The GSA survey found that only half of its members felt safe at school, 44% felt “pretty safe” and 6% felt unsafe. Thirty-eight percent had stayed home at some point because of harassment they encountered at school. Almost 30% had been told to kill themselves by another PHS student once or twice, and almost 18% had been told to kill themselves by other PHS students more times than they could count, according to the survey.

More than half of GSA members also reported hearing their fellow students using sexuality- or gender-related slurs every day at Portage High School, and 58% heard the word “gay” used as a derogatory term multiple times per day.

According to the 2019 Youth Risk Behavior Survey, almost half of LGBTQ students at PHS reported being bullied on school property within the previous year, compared to 25% of straight and cisgender students (those who identify as the gender they were assigned at birth).

Almost one-quarter of LGBTQ students missed school due to safety issues within the previous year, compared to 5% of straight-cisgender students, the YRBS showed. LGBTQ students were also much more likely to report having problems with anxiety and to have attempted suicide or seriously considered suicide over the last year.

The Trevor Project’s 2020 National Survey on LGBTQ Youth Mental Health found that being addressed by one’s preferred pronouns had a significant impact on transgender and nonbinary youth: If all or most people in their lives respected their pronouns, they “attempted suicide at half the rate of those who did not have their pronouns respected.”

GSA accomplishments

Shanks said her students also shared some of the GSA’s accomplishments with the school board. After conducting its survey, the club instituted “safe space stickers,” which when placed on a classroom door indicate that the teacher inside can be trusted to do something if a student says they’re being bullied. Club members also:

  • Created an online form that students can use to report bullying, rather than having to go to the office and fill out a paper form;
  • Worked with then-principal Robin Kvalo on updating the student handbook to include information on using correct names and pronouns, as well as other changes;
  • Got the school to open gender-neutral bathrooms around 2018; and
  • Raised $200 in a candy sale to buy books they will donate to the district’s elementary schools this year so their libraries include positive representation of LGBTQ characters and families.

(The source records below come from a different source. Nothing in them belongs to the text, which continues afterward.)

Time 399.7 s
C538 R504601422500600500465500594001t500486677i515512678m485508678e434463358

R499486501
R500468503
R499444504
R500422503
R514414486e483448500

Having accomplished most of their goals, the GSA is now focused on continuing to educate staff and students on inclusivity and trying to make sure curriculum is inclusive and addresses issues that affect the LGBTQ community, Shanks said.

McEvilly, who graduated in January but still presented to the board this month, said he hoped the presentation was an “eye-opener” into what needs to be done to create a welcoming school environment.

“People should step up and do their research on groups of people they can’t relate to, instead of just kind of assuming they’re doing enough,” he said. “It’s about getting down on our level and asking the people in question instead of assuming you’re doing enough as is, because it’s vulnerable to do that, but it’s going to take vulnerable work for school to be safe for all its students, and I think that’s what’s called for.”